• Education sexuelle : « Les parents ne sont pas informés » (Libération)
    http://www.liberation.fr/societe/2014/01/30/education-sexuelle-il-n-y-a-pas-d-informations-qui-sont-donnees-aux-paren

    Il ne faut pas oublier que l’attention portée à l’enfant, de manière générale, est assez récente dans l’histoire de l’humanité. Avant la fin du XIXe, les enfants n’avaient pas de droits, ils n’étaient pas considérés. A partir du moment où on a commencé à s’intéresser à eux, on a d’abord considéré que c’était des adultes miniatures, puis on s’est rendu compte que non. Freud, au début du XXe, est le premier à dire que l’enfant a une sexualité qui lui est propre. Mais la sexualité infantile n’est pas celle d’un adulte.

    L’éducation sexuelle a aussi été très influencée par son époque. En pleine révolution industrielle, les progrès étaient multiples, notamment sur les conditions de vie grâce aux progrès médicaux. Cette dimension hygiéniste va se ressentir fortement tout au long du XXe siècle. Au niveau de la sexualité infantile, le milieu médical suivit par le milieu scolaire, va se focaliser sur la question de la lutte contre la masturbation, vue comme une manifestation du malin et comme un signe d’impureté. Ensuite l’attention sera portée aux questions liées à la contraception. Plus tard, dans les années 80, on lutte contre les maladies sexuellement transmissibles.

    […]

    De fait, à partir du moment où l’école s’est démocratisée et s’est vraiment ouverte à tous, on a évolué d’un droit vers un devoir à l’éducation. Les parents ont commencé à avoir des attentes et des exigences. Il est apparu une tension permanente entre parents, professeurs et institution scolaire, comme s’ils étaient en rivalité l’un l’autre, alors qu’ils devraient être complémentaires.

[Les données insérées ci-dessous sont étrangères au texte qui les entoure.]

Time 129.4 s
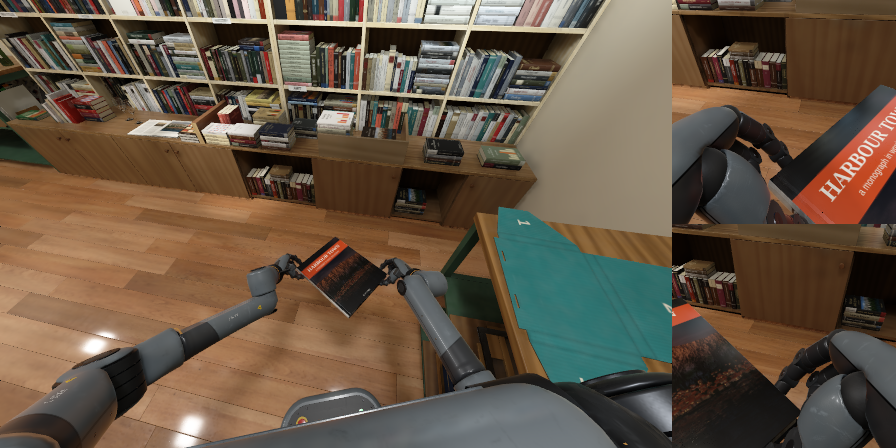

    En ce moment, c’est la question du genre, mais il y a six mois c’était le rythme scolaire. On n’est pas jamais dans le débat constructif, mais toujours dans le défensif, et les enfants en sont toujours les premières victimes.

    […]

    Le curseur doit être la question du respect de soi-même, de son corps et des autres. […]
    La difficulté, c’est qu’il n’y a pas d’informations données aux parents. A aucun moment en début d’année, on les prévient, on les informe pour leur dire, « comment on va en parler ». Du coup, certains parents sont réticents. Communiquer plus permettrait d’éviter certaines rumeurs et de dédramatiser le sujet.
    Dans le programme de bio, on apprend la différence physiologique entre les filles et les garçons, de manière évolutive de la primaire au lycée. Mais, pour certains parents, cela est tabou […].

    On reste dans un apprentissage juridique, techniciste. Pour la prévention des grossesses précoces, par exemple, à part dire, « il faut pas », « c’est mal », on ne fait pas grand-chose. Et on sait bien que, pour certains enfants, plus on leur dit « il faut pas », plus c’est tentant de transgresser l’interdit. Le constat est le même des limites des actions de prévention quand elles s’inscrivent sur le seul registre répressif (prévention drogue, alcoolisme, suicide, jeux dangereux, harcèlement, etc.).

    Malheureusement, l’éducation nationale est trop souvent sur ce registre répressif et n’a pas la culture d’une « co-construction » des savoirs où chacun - élève, parents, enseignants - serait respecté dans ses connaissances et dans ses attentes. L’enseignement et le fonctionnement de l’institution scolaire restent très « verticaux » comme lorsque l’instruction était réservée à une élite, dans l’injonction et la répression. La société a évolué et ce mode de fonctionnement ne correspond plus à une scolarisation de masse et à la société actuelle. Or, pour un enfant, grandir s’appuie en partie sur le fait de s’opposer. Mais il a aussi besoin d’adultes en qui il ait confiance et qui aient confiance en lui et en ses compétences. Si, dans toutes les actions de prévention, l’éducation nationale, comme les parents, reste sur un discours désubjectivant, c’est-à-dire qui ne prend pas en compte réellement l’enfant, ses connaissances et ses besoins, il ne peut y avoir « transmission » et plaisir d’apprendre, mais terreur, contrainte et souffrance.